Bases: pykeen.models.base.EntityRelationEmbeddingModel

An implementation of TransH [wang2014].

This model extends pykeen.models.TransE by applying the translation from head to tail entity in a relational-specific hyperplane in order to address its inability to model one-to-many, many-to-one, and many-to-many relations.

In TransH, each relation is represented by a hyperplane, or more specifically a normal vector of this hyperplane \(\textbf{w}_{r} \in \mathbb{R}^d\) and a vector \(\textbf{d}_{r} \in \mathbb{R}^d\) that lies in the hyperplane. To compute the plausibility of a triple \((h,r,t)\in \mathbb{K}\), the head embedding \(\textbf{e}_h \in \mathbb{R}^d\) and the tail embedding \(\textbf{e}_t \in \mathbb{R}^d\) are first projected onto the relation-specific hyperplane:

\[ \begin{align}\begin{aligned}\textbf{e'}_{h,r} = \textbf{e}_h - \textbf{w}_{r}^\top \textbf{e}_h \textbf{w}_r\\\textbf{e'}_{t,r} = \textbf{e}_t - \textbf{w}_{r}^\top \textbf{e}_t \textbf{w}_r\end{aligned}\end{align} \]

where \(\textbf{h}, \textbf{t} \in \mathbb{R}^d\). Then, the projected embeddings are used to compute the score for the triple \((h,r,t)\):

\[f(h, r, t) = -\|\textbf{e'}_{h,r} + \textbf{d}_r - \textbf{e'}_{t,r}\|_{p}^2\]

See also

Initialize TransH.

Parameters

Attributes Summary

hpo_default

The default strategy for optimizing the model's hyper-parameters

regularizer_default_kwargs

The settings used by [wang2014] for TransH

Methods Summary

post_parameter_update()

Has to be called after each parameter update.

regularize_if_necessary(*tensors)

Update the regularizer's term given some tensors, if regularization is requested.

score_h(rt_batch, **kwargs)

Forward pass using left side (head) prediction.

score_hrt(hrt_batch, **kwargs)

Forward pass.

score_t(hr_batch, **kwargs)

Forward pass using right side (tail) prediction.

Attributes Documentation

hpo_default: ClassVar[Mapping[str, Any]] = {'embedding_dim': {'high': 256, 'low': 16, 'q': 16, 'type': <class 'int'>}, 'scoring_fct_norm': {'high': 2, 'low': 1, 'type': <class 'int'>}}

The default strategy for optimizing the model’s hyper-parameters

regularizer_default_kwargs: ClassVar[Mapping[str, Any]] = {'epsilon': 1e-05, 'weight': 0.05}

The settings used by [wang2014] for TransH

Methods Documentation

post_parameter_update()[source]

Has to be called after each parameter update.

Return type

None

regularize_if_necessary(*tensors)[source]

Update the regularizer’s term given some tensors, if regularization is requested.

Return type

None

score_h(rt_batch, **kwargs)[source]

Forward pass using left side (head) prediction.

This method calculates the score for all possible heads for each (relation, tail) pair.

Parameters
  • rt_batch (LongTensor) – shape: (batch_size, 2), dtype: long The indices of (relation, tail) pairs.

  • slice_size – >0 The divisor for the scoring function when using slicing.

  • mode – The pass mode, which is None in the transductive setting and one of “training”, “validation”, or “testing” in the inductive setting.

Return type

FloatTensor

Returns

shape: (batch_size, num_entities), dtype: float For each r-t pair, the scores for all possible heads.
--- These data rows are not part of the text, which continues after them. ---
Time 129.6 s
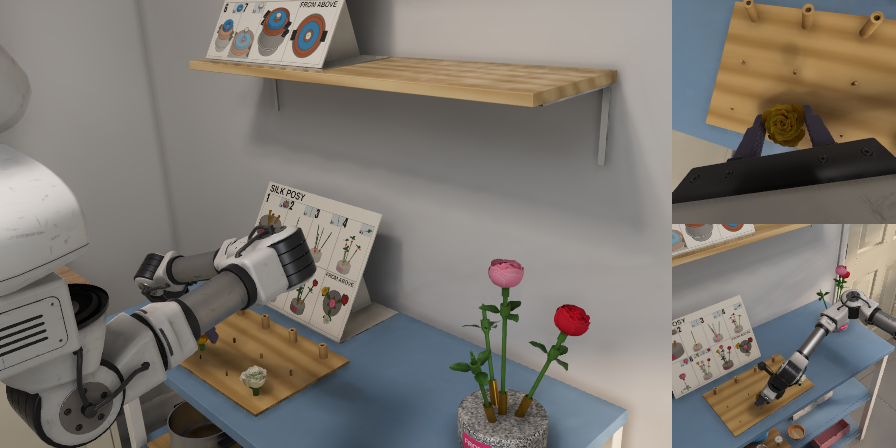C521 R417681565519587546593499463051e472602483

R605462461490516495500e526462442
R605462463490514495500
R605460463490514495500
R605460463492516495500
score_hrt(hrt_batch, **kwargs)[source]

Forward pass.

This method takes head, relation and tail of each triple and calculates the corresponding score.

Parameters
  • hrt_batch (LongTensor) – shape: (batch_size, 3), dtype: long The indices of (head, relation, tail) triples.

  • mode – The pass mode, which is None in the transductive setting and one of “training”, “validation”, or “testing” in the inductive setting.

Return type

FloatTensor

Returns

shape: (batch_size, 1), dtype: float The score for each triple.
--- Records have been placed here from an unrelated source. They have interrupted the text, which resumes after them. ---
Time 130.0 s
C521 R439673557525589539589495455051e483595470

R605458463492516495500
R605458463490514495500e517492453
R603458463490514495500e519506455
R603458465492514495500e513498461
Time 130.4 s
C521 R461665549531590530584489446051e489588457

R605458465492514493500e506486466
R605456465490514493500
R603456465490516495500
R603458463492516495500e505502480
score_t(hr_batch, **kwargs)[source]

Forward pass using right side (tail) prediction.

This method calculates the score for all possible tails for each (head, relation) pair.

Parameters
  • hr_batch (LongTensor) – shape: (batch_size, 2), dtype: long The indices of (head, relation) pairs.
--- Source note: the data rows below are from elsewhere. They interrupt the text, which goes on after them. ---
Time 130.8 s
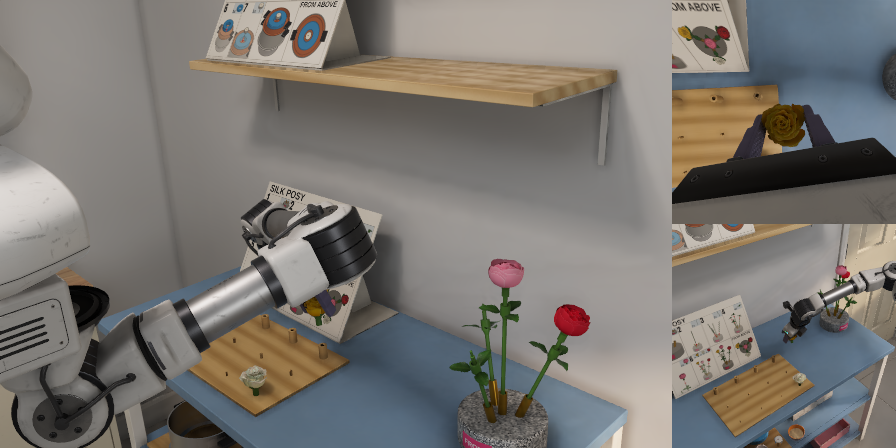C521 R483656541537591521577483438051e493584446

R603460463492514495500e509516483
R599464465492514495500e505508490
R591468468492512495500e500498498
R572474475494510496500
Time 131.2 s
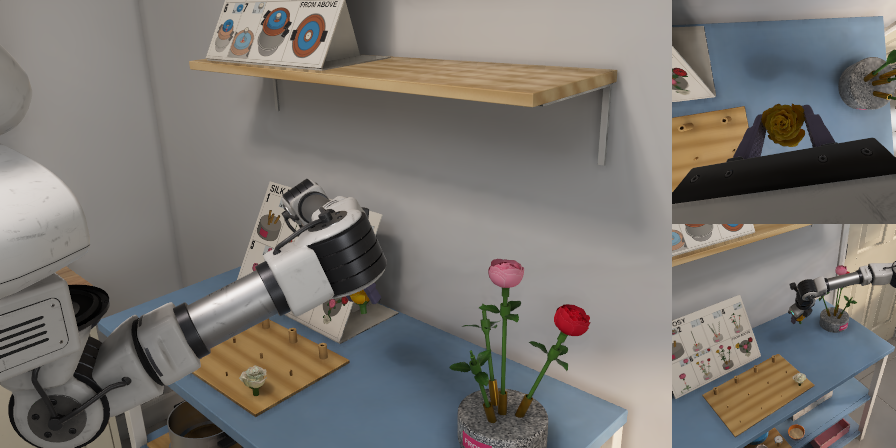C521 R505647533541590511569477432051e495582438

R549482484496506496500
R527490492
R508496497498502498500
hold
  • slice_size – >0 The divisor for the scoring function when using slicing.

  • mode – The pass mode, which is None in the transductive setting and one of “training”, “validation”, or “testing” in the inductive setting.

Return type

FloatTensor

Returns

shape: (batch_size, num_entities), dtype: float For each h-r pair, the scores for all possible tails.